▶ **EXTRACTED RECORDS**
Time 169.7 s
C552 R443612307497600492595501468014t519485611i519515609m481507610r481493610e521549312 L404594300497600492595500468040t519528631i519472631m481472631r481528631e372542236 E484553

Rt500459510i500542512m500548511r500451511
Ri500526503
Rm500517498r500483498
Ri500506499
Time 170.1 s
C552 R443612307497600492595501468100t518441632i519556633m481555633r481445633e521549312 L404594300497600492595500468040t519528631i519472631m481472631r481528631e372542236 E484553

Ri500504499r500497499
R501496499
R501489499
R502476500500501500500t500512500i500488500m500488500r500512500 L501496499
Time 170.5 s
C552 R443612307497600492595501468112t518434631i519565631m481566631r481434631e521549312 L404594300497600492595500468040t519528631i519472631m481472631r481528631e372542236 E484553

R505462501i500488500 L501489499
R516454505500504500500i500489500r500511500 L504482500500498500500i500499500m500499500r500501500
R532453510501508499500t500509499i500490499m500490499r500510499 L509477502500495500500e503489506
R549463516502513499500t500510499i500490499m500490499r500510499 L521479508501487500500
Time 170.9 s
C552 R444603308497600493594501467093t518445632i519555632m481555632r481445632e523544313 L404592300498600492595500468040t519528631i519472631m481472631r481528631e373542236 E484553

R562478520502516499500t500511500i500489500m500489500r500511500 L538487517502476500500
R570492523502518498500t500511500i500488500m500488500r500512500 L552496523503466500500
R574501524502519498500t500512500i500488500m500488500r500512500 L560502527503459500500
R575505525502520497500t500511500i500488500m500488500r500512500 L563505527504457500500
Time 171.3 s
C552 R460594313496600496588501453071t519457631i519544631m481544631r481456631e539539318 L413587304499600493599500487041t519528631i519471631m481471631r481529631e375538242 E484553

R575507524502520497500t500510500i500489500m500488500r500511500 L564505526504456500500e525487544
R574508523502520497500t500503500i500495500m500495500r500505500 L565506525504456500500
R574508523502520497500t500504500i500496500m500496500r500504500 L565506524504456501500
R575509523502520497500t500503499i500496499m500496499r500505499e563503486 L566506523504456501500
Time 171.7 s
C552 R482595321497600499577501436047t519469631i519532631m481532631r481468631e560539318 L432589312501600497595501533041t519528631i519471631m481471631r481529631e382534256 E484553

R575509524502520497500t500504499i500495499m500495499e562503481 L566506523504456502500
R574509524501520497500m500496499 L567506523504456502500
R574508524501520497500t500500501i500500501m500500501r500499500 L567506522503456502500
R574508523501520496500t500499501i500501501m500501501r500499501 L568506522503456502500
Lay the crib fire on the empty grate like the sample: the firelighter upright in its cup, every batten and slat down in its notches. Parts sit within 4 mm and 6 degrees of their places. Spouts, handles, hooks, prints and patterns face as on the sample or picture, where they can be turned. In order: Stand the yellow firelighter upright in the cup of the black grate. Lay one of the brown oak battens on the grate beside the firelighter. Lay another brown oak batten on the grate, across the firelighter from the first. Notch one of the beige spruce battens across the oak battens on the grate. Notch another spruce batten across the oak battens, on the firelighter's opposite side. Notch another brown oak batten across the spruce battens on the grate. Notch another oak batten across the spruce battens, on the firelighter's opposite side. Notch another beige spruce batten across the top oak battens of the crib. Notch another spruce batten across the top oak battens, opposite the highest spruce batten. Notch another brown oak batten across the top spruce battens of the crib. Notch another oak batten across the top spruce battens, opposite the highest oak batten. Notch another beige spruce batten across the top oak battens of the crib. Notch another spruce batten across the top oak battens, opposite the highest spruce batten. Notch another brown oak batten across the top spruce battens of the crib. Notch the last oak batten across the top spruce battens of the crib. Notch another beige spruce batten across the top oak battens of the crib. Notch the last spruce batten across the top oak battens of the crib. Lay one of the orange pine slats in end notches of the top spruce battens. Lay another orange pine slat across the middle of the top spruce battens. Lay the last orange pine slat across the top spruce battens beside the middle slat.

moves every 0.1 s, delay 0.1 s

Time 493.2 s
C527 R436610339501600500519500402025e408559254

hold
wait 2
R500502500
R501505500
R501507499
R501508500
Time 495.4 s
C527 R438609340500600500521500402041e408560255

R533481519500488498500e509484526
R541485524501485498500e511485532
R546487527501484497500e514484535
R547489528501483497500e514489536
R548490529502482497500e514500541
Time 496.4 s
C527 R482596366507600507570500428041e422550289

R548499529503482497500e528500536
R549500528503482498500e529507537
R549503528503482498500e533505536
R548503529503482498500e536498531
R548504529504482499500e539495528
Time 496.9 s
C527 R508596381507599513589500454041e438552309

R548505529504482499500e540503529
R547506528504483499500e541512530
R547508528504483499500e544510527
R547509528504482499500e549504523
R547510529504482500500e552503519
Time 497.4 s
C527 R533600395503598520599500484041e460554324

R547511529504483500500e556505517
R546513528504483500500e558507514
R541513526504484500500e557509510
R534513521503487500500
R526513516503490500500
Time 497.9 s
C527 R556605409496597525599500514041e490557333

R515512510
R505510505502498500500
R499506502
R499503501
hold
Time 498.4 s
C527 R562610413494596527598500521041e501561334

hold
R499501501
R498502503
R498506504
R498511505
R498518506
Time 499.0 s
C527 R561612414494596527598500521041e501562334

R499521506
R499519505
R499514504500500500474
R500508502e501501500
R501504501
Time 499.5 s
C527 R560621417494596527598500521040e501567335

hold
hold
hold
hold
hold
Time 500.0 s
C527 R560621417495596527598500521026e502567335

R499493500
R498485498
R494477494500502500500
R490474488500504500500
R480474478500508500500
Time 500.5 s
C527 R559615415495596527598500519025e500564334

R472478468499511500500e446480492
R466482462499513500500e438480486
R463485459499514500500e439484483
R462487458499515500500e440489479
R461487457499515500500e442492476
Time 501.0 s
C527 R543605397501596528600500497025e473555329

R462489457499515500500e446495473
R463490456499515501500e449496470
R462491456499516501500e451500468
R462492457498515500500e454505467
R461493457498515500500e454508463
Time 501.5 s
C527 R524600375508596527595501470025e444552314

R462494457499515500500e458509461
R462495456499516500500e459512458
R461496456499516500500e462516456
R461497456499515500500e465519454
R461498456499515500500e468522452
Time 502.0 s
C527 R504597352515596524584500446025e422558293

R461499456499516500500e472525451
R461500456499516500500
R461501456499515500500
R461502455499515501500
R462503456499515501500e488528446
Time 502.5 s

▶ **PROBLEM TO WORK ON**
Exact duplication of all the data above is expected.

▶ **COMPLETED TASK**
Time 169.7 s
C552 R443612307497600492595501468014t519485611i519515609m481507610r481493610e521549312 L404594300497600492595500468040t519528631i519472631m481472631r481528631e372542236 E484553

Rt500459510i500542512m500548511r500451511
Ri500526503
Rm500517498r500483498
Ri500506499
Time 170.1 s
C552 R443612307497600492595501468100t518441632i519556633m481555633r481445633e521549312 L404594300497600492595500468040t519528631i519472631m481472631r481528631e372542236 E484553

Ri500504499r500497499
R501496499
R501489499
R502476500500501500500t500512500i500488500m500488500r500512500 L501496499
Time 170.5 s
C552 R443612307497600492595501468112t518434631i519565631m481566631r481434631e521549312 L404594300497600492595500468040t519528631i519472631m481472631r481528631e372542236 E484553

R505462501i500488500 L501489499
R516454505500504500500i500489500r500511500 L504482500500498500500i500499500m500499500r500501500
R532453510501508499500t500509499i500490499m500490499r500510499 L509477502500495500500e503489506
R549463516502513499500t500510499i500490499m500490499r500510499 L521479508501487500500
Time 170.9 s
C552 R444603308497600493594501467093t518445632i519555632m481555632r481445632e523544313 L404592300498600492595500468040t519528631i519472631m481472631r481528631e373542236 E484553

R562478520502516499500t500511500i500489500m500489500r500511500 L538487517502476500500
R570492523502518498500t500511500i500488500m500488500r500512500 L552496523503466500500
R574501524502519498500t500512500i500488500m500488500r500512500 L560502527503459500500
R575505525502520497500t500511500i500488500m500488500r500512500 L563505527504457500500
Time 171.3 s
C552 R460594313496600496588501453071t519457631i519544631m481544631r481456631e539539318 L413587304499600493599500487041t519528631i519471631m481471631r481529631e375538242 E484553

R575507524502520497500t500510500i500489500m500488500r500511500 L564505526504456500500e525487544
R574508523502520497500t500503500i500495500m500495500r500505500 L565506525504456500500
R574508523502520497500t500504500i500496500m500496500r500504500 L565506524504456501500
R575509523502520497500t500503499i500496499m500496499r500505499e563503486 L566506523504456501500
Time 171.7 s
C552 R482595321497600499577501436047t519469631i519532631m481532631r481468631e560539318 L432589312501600497595501533041t519528631i519471631m481471631r481529631e382534256 E484553

R575509524502520497500t500504499i500495499m500495499e562503481 L566506523504456502500
R574509524501520497500m500496499 L567506523504456502500
R574508524501520497500t500500501i500500501m500500501r500499500 L567506522503456502500
R574508523501520496500t500499501i500501501m500501501r500499501 L568506522503456502500
Lay the crib fire on the empty grate like the sample: the firelighter upright in its cup, every batten and slat down in its notches. Parts sit within 4 mm and 6 degrees of their places. Spouts, handles, hooks, prints and patterns face as on the sample or picture, where they can be turned. In order: Stand the yellow firelighter upright in the cup of the black grate. Lay one of the brown oak battens on the grate beside the firelighter. Lay another brown oak batten on the grate, across the firelighter from the first. Notch one of the beige spruce battens across the oak battens on the grate. Notch another spruce batten across the oak battens, on the firelighter's opposite side. Notch another brown oak batten across the spruce battens on the grate. Notch another oak batten across the spruce battens, on the firelighter's opposite side. Notch another beige spruce batten across the top oak battens of the crib. Notch another spruce batten across the top oak battens, opposite the highest spruce batten. Notch another brown oak batten across the top spruce battens of the crib. Notch another oak batten across the top spruce battens, opposite the highest oak batten. Notch another beige spruce batten across the top oak battens of the crib. Notch another spruce batten across the top oak battens, opposite the highest spruce batten. Notch another brown oak batten across the top spruce battens of the crib. Notch the last oak batten across the top spruce battens of the crib. Notch another beige spruce batten across the top oak battens of the crib. Notch the last spruce batten across the top oak battens of the crib. Lay one of the orange pine slats in end notches of the top spruce battens. Lay another orange pine slat across the middle of the top spruce battens. Lay the last orange pine slat across the top spruce battens beside the middle slat.

moves every 0.1 s, delay 0.1 s

Time 493.2 s
C527 R436610339501600500519500402025e408559254

hold
wait 2
R500502500
R501505500
R501507499
R501508500
Time 495.4 s
C527 R438609340500600500521500402041e408560255

R533481519500488498500e509484526
R541485524501485498500e511485532
R546487527501484497500e514484535
R547489528501483497500e514489536
R548490529502482497500e514500541
Time 496.4 s
C527 R482596366507600507570500428041e422550289

R548499529503482497500e528500536
R549500528503482498500e529507537
R549503528503482498500e533505536
R548503529503482498500e536498531
R548504529504482499500e539495528
Time 496.9 s
C527 R508596381507599513589500454041e438552309

R548505529504482499500e540503529
R547506528504483499500e541512530
R547508528504483499500e544510527
R547509528504482499500e549504523
R547510529504482500500e552503519
Time 497.4 s
C527 R533600395503598520599500484041e460554324

R547511529504483500500e556505517
R546513528504483500500e558507514
R541513526504484500500e557509510
R534513521503487500500
R526513516503490500500
Time 497.9 s
C527 R556605409496597525599500514041e490557333

R515512510
R505510505502498500500
R499506502
R499503501
hold
Time 498.4 s
C527 R562610413494596527598500521041e501561334

hold
R499501501
R498502503
R498506504
R498511505
R498518506
Time 499.0 s
C527 R561612414494596527598500521041e501562334

R499521506
R499519505
R499514504500500500474
R500508502e501501500
R501504501
Time 499.5 s
C527 R560621417494596527598500521040e501567335

hold
hold
hold
hold
hold
Time 500.0 s
C527 R560621417495596527598500521026e502567335

R499493500
R498485498
R494477494500502500500
R490474488500504500500
R480474478500508500500
Time 500.5 s
C527 R559615415495596527598500519025e500564334

R472478468499511500500e446480492
R466482462499513500500e438480486
R463485459499514500500e439484483
R462487458499515500500e440489479
R461487457499515500500e442492476
Time 501.0 s
C527 R543605397501596528600500497025e473555329

R462489457499515500500e446495473
R463490456499515501500e449496470
R462491456499516501500e451500468
R462492457498515500500e454505467
R461493457498515500500e454508463
Time 501.5 s
C527 R524600375508596527595501470025e444552314

R462494457499515500500e458509461
R462495456499516500500e459512458
R461496456499516500500e462516456
R461497456499515500500e465519454
R461498456499515500500e468522452
Time 502.0 s
C527 R504597352515596524584500446025e422558293

R461499456499516500500e472525451
R461500456499516500500
R461501456499515500500
R461502455499515501500
R462503456499515501500e488528446
Time 502.5 s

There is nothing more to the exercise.